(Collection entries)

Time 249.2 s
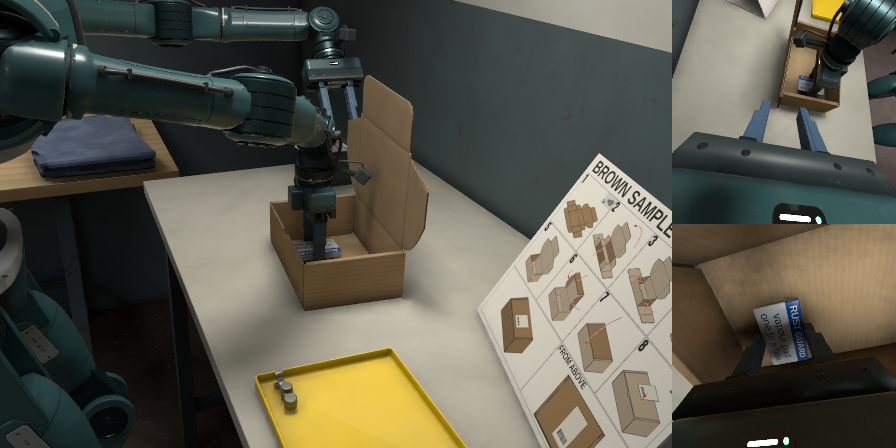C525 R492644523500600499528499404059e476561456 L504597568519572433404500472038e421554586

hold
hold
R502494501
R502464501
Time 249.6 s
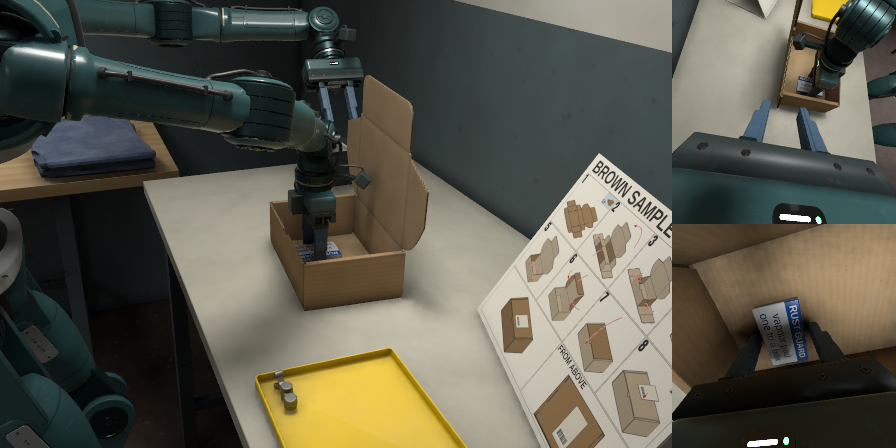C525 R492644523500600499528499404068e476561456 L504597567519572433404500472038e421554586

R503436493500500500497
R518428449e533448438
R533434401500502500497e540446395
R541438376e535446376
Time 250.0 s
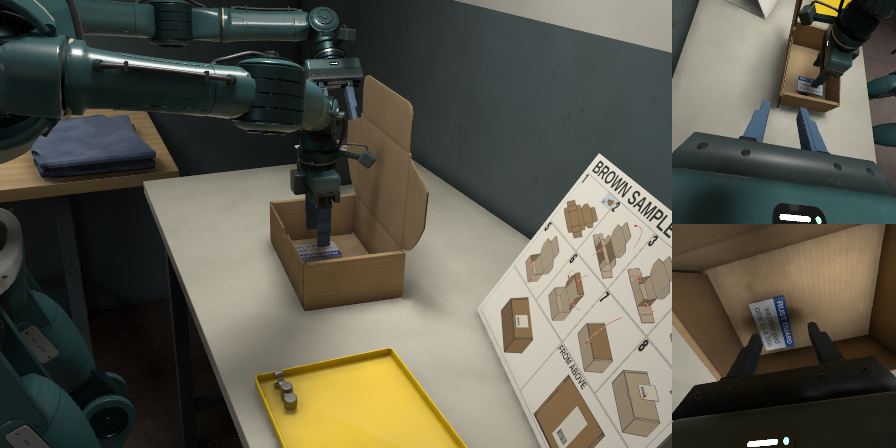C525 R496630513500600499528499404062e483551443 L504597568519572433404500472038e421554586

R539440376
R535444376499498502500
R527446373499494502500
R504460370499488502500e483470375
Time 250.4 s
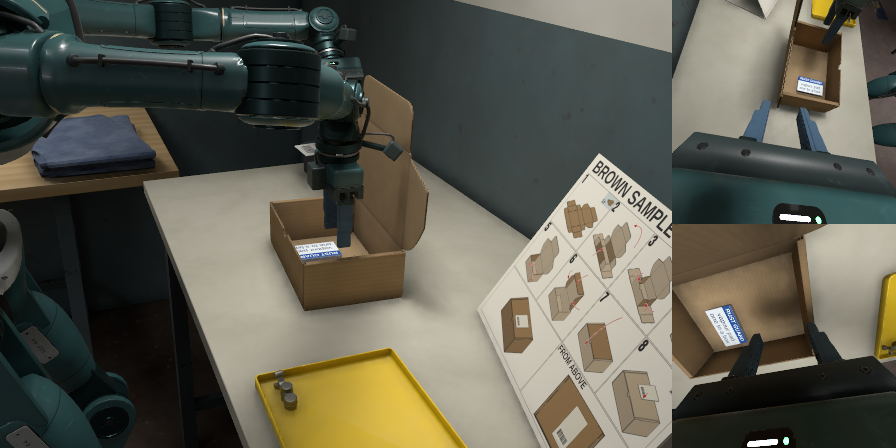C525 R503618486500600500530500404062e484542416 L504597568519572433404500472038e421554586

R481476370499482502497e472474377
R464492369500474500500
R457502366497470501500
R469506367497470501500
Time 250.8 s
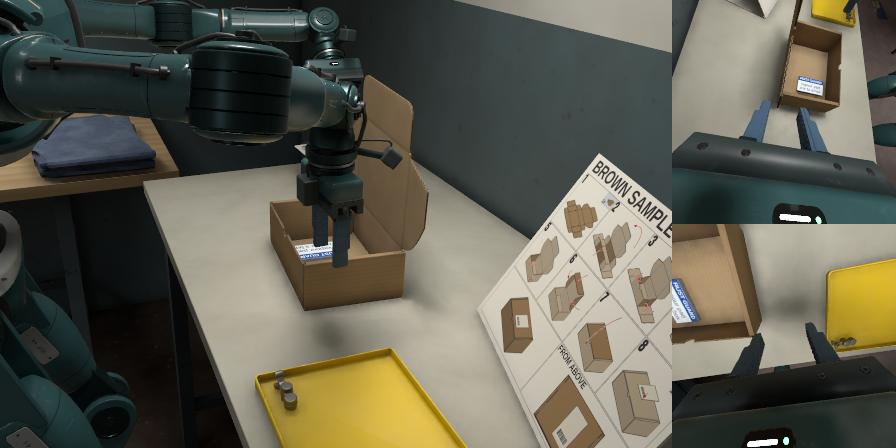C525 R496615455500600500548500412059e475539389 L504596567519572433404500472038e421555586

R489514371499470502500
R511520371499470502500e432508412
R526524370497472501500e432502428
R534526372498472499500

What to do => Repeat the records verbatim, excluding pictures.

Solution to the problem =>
Time 249.2 s
C525 R492644523500600499528499404059e476561456 L504597568519572433404500472038e421554586

hold
hold
R502494501
R502464501
Time 249.6 s
C525 R492644523500600499528499404068e476561456 L504597567519572433404500472038e421554586

R503436493500500500497
R518428449e533448438
R533434401500502500497e540446395
R541438376e535446376
Time 250.0 s
C525 R496630513500600499528499404062e483551443 L504597568519572433404500472038e421554586

R539440376
R535444376499498502500
R527446373499494502500
R504460370499488502500e483470375
Time 250.4 s
C525 R503618486500600500530500404062e484542416 L504597568519572433404500472038e421554586

R481476370499482502497e472474377
R464492369500474500500
R457502366497470501500
R469506367497470501500
Time 250.8 s
C525 R496615455500600500548500412059e475539389 L504596567519572433404500472038e421555586

R489514371499470502500
R511520371499470502500e432508412
R526524370497472501500e432502428
R534526372498472499500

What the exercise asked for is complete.